Paper (arXiv) | ICLR 2026 | Stanford, SambaNova, Samsung, Meta
The core problem: LLMs suffer from brevity bias (dropping domain insights to stay concise) and context collapse (iterative modifications eroding information quality over time). Dynamic Cheatsheet, the prior state of the art, demonstrated this collapse dramatically: context shrank from 18,282 tokens to 122 tokens, accuracy cratered.
ACE’s fix
Treat contexts as evolving playbooks, not static prompts. Three specialized agents cycle through the work:
- Generator produces reasoning trajectories for new queries
- Reflector extracts concrete insights from successes and failures
- Curator integrates insights into structured context updates
ACE represents knowledge as structured, itemized bullets with metadata (identifiers, helpfulness counters). Instead of rewriting the full context each cycle, it applies incremental delta updates. Only relevant bullets change. Semantic embeddings handle deduplication.
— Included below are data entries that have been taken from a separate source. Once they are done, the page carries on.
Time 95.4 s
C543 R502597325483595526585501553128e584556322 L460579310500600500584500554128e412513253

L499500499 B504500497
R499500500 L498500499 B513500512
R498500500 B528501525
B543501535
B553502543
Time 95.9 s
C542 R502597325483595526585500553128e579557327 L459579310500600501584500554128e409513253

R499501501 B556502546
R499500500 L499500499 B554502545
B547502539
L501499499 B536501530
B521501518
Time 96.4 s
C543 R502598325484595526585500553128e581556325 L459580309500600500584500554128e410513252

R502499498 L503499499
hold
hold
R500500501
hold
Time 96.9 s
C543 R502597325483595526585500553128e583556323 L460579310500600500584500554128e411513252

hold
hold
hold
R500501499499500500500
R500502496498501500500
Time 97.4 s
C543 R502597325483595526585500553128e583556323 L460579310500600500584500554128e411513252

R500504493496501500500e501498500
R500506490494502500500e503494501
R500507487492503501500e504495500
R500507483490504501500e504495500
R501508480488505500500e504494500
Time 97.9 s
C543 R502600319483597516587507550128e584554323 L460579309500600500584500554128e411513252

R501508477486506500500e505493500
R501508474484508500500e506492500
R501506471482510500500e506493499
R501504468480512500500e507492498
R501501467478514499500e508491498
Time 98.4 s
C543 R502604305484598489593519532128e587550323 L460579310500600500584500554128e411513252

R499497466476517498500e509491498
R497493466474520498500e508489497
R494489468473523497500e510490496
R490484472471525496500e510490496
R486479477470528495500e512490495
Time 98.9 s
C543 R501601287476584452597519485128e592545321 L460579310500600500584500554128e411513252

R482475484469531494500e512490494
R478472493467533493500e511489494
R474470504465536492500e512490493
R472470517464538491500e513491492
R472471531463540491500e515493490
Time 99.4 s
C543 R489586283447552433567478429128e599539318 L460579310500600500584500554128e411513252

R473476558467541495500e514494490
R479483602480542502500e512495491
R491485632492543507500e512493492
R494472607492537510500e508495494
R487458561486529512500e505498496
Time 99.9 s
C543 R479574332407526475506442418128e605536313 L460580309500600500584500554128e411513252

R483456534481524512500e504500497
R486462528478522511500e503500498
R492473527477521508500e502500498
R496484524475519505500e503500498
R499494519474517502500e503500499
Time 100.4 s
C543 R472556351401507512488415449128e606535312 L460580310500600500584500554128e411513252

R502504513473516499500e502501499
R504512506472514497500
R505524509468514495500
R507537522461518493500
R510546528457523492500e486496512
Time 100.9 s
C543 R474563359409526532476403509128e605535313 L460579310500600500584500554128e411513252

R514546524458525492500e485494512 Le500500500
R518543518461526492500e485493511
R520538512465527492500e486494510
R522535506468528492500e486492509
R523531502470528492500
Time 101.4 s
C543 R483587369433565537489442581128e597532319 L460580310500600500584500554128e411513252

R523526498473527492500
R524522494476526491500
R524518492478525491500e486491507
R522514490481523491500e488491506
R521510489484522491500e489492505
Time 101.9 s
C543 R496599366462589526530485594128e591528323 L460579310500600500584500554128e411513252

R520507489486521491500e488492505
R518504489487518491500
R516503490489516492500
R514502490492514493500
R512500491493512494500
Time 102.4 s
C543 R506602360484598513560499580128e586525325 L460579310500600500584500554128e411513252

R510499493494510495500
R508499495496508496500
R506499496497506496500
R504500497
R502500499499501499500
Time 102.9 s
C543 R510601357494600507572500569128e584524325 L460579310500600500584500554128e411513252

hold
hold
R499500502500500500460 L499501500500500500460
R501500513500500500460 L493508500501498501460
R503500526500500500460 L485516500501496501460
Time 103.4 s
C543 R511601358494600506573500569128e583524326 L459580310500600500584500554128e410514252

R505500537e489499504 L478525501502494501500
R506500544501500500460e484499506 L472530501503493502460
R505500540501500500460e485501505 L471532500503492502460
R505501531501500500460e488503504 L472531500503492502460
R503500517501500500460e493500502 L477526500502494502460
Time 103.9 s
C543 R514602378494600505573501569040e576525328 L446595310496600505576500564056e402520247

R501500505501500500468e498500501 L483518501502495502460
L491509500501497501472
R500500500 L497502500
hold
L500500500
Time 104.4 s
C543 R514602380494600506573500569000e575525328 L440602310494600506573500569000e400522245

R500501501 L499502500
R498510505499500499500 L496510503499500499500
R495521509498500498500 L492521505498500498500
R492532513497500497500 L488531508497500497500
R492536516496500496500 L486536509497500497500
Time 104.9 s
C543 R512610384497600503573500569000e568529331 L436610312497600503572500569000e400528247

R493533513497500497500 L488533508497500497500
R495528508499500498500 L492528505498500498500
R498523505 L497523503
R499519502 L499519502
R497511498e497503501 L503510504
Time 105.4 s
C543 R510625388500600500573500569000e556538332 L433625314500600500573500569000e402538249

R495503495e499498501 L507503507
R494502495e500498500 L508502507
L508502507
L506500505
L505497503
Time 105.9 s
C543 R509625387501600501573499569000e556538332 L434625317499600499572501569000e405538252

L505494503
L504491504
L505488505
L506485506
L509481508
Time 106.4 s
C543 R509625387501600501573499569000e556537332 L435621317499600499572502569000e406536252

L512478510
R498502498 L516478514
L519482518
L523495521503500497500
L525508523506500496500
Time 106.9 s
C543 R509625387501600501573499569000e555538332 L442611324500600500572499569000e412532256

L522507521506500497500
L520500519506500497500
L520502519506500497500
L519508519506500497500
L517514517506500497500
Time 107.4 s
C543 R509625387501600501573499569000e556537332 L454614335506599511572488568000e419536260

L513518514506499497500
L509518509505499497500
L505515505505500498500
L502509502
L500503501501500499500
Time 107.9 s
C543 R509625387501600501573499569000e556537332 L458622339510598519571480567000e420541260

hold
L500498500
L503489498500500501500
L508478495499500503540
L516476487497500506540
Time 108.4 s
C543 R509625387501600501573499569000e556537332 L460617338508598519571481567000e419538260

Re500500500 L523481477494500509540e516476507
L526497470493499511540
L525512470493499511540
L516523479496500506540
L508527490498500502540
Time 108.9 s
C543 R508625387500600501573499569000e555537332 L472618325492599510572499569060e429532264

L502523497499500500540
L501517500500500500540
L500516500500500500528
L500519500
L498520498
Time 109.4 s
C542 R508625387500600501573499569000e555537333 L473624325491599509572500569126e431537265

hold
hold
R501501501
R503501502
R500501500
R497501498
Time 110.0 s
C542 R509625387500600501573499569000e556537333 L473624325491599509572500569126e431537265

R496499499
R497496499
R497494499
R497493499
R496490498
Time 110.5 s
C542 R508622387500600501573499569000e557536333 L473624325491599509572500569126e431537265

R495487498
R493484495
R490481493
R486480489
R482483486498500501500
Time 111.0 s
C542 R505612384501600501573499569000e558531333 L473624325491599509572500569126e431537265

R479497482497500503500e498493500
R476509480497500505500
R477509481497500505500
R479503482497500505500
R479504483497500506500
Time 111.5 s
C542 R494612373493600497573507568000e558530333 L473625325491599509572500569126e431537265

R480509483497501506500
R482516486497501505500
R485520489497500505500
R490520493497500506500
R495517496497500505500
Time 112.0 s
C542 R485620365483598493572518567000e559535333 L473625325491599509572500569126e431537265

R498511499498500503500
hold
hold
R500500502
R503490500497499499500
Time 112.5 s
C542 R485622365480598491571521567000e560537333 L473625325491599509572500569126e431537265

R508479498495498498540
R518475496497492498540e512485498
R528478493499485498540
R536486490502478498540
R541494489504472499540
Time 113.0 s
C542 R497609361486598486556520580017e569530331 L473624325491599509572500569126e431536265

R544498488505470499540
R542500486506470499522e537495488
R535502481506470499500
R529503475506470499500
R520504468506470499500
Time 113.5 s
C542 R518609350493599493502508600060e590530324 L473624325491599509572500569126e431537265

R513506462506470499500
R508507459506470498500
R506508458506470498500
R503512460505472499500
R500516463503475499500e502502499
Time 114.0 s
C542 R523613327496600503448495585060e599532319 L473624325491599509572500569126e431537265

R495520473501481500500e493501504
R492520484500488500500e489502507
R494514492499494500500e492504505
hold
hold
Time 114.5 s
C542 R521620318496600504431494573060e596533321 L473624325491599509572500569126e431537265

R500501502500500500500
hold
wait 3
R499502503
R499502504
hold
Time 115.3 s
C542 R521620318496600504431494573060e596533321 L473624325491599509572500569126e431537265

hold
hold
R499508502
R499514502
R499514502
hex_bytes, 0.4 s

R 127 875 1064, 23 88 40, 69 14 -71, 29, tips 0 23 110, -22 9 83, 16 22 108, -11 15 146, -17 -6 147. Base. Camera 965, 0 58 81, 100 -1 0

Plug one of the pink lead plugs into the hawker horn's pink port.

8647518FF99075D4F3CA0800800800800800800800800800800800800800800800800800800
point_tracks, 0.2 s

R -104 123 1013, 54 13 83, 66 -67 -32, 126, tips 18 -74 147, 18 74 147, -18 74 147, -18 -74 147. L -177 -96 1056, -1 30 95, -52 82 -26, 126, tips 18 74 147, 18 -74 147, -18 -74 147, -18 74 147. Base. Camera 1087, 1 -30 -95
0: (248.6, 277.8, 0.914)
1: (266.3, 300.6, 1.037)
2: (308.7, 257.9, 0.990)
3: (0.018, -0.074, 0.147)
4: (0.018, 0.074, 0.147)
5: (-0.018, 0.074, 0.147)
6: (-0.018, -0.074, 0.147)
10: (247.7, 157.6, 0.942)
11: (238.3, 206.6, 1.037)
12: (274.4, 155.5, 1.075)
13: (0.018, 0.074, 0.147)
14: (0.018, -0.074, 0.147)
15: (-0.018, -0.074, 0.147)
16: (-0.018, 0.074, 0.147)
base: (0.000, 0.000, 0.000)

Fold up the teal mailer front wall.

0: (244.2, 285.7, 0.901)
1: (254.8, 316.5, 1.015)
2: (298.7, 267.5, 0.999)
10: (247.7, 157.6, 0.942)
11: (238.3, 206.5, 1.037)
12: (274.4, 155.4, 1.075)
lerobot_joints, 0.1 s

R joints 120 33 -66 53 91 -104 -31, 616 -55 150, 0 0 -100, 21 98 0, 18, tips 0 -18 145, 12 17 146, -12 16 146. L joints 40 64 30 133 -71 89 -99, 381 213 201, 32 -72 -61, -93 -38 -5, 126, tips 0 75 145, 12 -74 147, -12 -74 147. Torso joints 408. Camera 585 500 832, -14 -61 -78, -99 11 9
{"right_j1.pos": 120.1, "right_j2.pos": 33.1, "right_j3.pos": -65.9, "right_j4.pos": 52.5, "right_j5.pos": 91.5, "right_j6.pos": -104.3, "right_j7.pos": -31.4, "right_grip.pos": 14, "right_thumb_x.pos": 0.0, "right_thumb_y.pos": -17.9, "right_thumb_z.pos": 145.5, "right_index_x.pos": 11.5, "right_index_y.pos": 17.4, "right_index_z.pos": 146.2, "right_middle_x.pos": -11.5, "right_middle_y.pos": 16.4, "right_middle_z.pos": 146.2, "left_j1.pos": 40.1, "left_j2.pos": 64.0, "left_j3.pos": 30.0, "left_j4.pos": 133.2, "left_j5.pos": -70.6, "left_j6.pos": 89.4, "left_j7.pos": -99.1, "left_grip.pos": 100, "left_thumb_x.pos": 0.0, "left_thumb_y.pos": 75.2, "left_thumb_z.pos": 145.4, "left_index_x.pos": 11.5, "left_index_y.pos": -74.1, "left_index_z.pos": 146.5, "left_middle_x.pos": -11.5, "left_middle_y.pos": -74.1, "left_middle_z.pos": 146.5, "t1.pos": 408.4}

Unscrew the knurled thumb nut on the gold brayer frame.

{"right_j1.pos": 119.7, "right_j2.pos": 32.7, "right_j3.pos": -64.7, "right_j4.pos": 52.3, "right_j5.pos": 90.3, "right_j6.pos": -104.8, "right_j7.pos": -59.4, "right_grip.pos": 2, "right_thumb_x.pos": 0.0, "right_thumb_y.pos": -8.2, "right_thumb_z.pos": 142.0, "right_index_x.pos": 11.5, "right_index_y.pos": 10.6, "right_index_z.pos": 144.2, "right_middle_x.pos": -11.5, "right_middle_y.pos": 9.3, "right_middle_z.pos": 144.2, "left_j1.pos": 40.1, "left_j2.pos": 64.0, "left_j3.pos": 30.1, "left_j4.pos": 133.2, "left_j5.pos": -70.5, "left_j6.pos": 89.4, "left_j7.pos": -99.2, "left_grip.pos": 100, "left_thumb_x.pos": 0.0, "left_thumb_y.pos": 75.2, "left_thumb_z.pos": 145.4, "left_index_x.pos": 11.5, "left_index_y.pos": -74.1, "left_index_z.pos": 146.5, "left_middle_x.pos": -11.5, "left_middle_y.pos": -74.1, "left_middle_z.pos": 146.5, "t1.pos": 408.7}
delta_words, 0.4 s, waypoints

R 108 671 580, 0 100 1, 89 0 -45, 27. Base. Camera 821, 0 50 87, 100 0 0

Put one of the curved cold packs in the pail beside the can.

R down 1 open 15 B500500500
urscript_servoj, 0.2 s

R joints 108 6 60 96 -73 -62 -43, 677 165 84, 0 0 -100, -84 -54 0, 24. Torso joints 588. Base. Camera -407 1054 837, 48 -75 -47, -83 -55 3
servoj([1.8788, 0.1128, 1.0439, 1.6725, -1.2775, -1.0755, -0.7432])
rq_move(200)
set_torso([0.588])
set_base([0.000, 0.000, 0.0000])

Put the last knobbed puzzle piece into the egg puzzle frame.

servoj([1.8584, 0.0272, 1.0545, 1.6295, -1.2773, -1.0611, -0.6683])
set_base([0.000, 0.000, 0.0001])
Three properties fall out of this structure: localization (edit only what changed), fine-grained retrieval (generator pulls pertinent knowledge), and incremental adaptation (merge, prune, deduplicate without full rewrites).
Grow-and-refine mechanism
New bullets append. Existing bullets update in-place with incremented counters. The system runs deduplication either proactively (after each delta) or lazily (when the context window fills up). This balances accuracy against latency.
Offline vs. online
Offline: Multi-epoch adaptation on training splits. ACE revisits queries to progressively strengthen contexts. Evaluated with pass@1 accuracy on test splits.
Online: Sequential evaluation on test splits. For each sample, predict with current context, then update. Localized deltas merge in parallel, making batch adaptation efficient.
Results
| Task | Improvement |
|---|---|
| AppWorld (agent benchmark) | +10.6% |
| Finance (FiNER) | +8.6% avg, +18.0% on numerical reasoning |
| Medical (DDXPlus) | +15.0% |
| SQL (BIRD-SQL) | +5.1% |
On AppWorld, ACE matched production GPT-4.1 agent performance using a smaller DeepSeek model. It cut adaptation latency by 82-91% compared to baselines like GEPA and Dynamic Cheatsheet.
Why this matters for Context Engineering
Most context engineering today is manual. You write CLAUDE.md files, design skills, configure sub-agents. ACE points toward automated context evolution: systems that learn which context helps and restructure themselves accordingly.
A principle that echoes across Harness Engineering: LLMs perform better with long, detailed contexts than with compressed summaries. The model determines relevance on its own. You preserve the information. Let the model decide what to use.
ACE works best for tasks demanding detailed domain knowledge and complex tool use. Simpler tasks can get away with concise instructions. The gap between those two regimes is where most teams misjudge their context strategy.